Honeymoon offers growth potential to Boss

3rd August 2022 By: Esmarie Iannucci - Creamer Media Senior Deputy Editor: Australasia

KALGOORLIE (miningweekly.com) – Uranium developer Boss Energy is looking to grow production at its Honeymoon project, in South Australia, once the project is in full swing.

The ASX-listed company earlier this year pulled the trigger on the A$113-million restart of the project, with the aim of producing first uranium in the December quarter of 2023, and ramping up to a steady-state rate of 2.45-million pounds of uranium oxide (U3O8) a year over a mine life of 11 years.

The restart project is expected to generate a post-tax net present value of A$729-million and revenues of A$1.2-billion over the life of the project.

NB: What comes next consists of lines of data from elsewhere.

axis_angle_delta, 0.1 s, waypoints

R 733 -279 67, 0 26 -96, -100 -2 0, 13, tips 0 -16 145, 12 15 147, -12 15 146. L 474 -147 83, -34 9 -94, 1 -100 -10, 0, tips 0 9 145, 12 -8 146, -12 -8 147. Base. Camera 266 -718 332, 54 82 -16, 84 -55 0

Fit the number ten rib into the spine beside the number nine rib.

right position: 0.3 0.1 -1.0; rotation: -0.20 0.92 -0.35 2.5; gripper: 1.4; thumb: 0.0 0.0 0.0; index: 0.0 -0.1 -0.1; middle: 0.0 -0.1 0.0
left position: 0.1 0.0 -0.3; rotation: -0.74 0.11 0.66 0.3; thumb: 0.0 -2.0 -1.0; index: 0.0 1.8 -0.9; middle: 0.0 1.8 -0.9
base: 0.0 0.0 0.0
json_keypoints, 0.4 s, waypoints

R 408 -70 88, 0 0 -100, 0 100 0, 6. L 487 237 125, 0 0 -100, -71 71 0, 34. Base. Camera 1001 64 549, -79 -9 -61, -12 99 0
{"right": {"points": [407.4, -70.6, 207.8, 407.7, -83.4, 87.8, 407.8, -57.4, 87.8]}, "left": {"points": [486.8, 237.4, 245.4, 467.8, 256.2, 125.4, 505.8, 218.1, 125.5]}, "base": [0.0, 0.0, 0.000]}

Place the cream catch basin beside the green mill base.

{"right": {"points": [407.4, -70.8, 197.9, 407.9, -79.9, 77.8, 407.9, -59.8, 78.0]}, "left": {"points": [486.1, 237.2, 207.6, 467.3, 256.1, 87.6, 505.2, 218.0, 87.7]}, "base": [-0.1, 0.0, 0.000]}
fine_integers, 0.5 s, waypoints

Boss Energy MD and CEO Duncan Craib told Mining Weekly Online, on the side-lines of the Diggers and Dealers conference, that the restart project contained 36-million pounds of U3O8, with a further 36-million pounds of resource contained within two satellite deposits, which could be brought into production at a later date.

“We are taking a pronged approach at Honeymoon. We are getting the project up and running, and producing cashflows, and then we will look at those satellite deposits. We are also open to merger and acquisition opportunities, but our primary focus is to get Honeymoon into production,” Craib said.

First production from Honeymoon is expected in the fourth quarter of 2023, and the project will ramp up to full capacity within three years.